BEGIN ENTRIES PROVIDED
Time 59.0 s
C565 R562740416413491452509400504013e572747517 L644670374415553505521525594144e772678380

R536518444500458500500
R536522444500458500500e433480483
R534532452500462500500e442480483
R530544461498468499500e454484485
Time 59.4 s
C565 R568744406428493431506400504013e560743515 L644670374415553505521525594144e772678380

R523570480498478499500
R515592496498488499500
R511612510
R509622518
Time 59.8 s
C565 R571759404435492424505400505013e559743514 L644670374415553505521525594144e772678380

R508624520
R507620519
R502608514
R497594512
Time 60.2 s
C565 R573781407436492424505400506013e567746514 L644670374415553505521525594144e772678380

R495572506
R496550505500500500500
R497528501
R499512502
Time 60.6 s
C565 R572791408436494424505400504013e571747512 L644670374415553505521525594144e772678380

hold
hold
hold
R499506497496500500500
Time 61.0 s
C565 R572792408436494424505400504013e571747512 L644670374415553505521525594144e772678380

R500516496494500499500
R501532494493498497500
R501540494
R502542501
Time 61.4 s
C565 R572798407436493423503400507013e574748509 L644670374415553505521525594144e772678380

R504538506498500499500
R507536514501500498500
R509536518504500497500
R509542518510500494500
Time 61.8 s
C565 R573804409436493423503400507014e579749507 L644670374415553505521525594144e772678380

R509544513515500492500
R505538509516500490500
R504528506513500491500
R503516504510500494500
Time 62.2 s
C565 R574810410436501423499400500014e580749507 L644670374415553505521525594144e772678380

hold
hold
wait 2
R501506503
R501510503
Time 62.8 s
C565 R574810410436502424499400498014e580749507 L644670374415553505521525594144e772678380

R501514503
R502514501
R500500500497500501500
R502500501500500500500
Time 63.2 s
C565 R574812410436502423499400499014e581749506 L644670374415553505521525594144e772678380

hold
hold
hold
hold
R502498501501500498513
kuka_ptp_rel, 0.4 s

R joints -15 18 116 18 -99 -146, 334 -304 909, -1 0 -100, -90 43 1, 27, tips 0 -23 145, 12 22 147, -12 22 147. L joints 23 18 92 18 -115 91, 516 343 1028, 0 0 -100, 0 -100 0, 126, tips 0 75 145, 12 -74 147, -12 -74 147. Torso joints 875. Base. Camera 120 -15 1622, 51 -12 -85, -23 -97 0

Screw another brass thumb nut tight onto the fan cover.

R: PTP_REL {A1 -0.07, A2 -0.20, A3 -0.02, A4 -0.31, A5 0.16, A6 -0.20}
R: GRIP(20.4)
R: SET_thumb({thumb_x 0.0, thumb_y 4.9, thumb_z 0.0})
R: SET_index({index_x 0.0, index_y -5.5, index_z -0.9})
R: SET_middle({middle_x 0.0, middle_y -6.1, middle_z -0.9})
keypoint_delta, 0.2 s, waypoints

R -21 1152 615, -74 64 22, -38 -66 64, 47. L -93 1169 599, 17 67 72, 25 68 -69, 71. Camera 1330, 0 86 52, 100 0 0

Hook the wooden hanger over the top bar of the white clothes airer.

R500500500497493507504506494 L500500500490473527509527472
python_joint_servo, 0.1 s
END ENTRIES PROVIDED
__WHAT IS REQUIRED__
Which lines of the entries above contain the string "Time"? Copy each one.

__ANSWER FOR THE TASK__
Time 59.0 s
Time 59.4 s
Time 59.8 s
Time 60.2 s
Time 60.6 s
Time 61.0 s
Time 61.4 s
Time 61.8 s
Time 62.2 s
Time 62.8 s
Time 63.2 s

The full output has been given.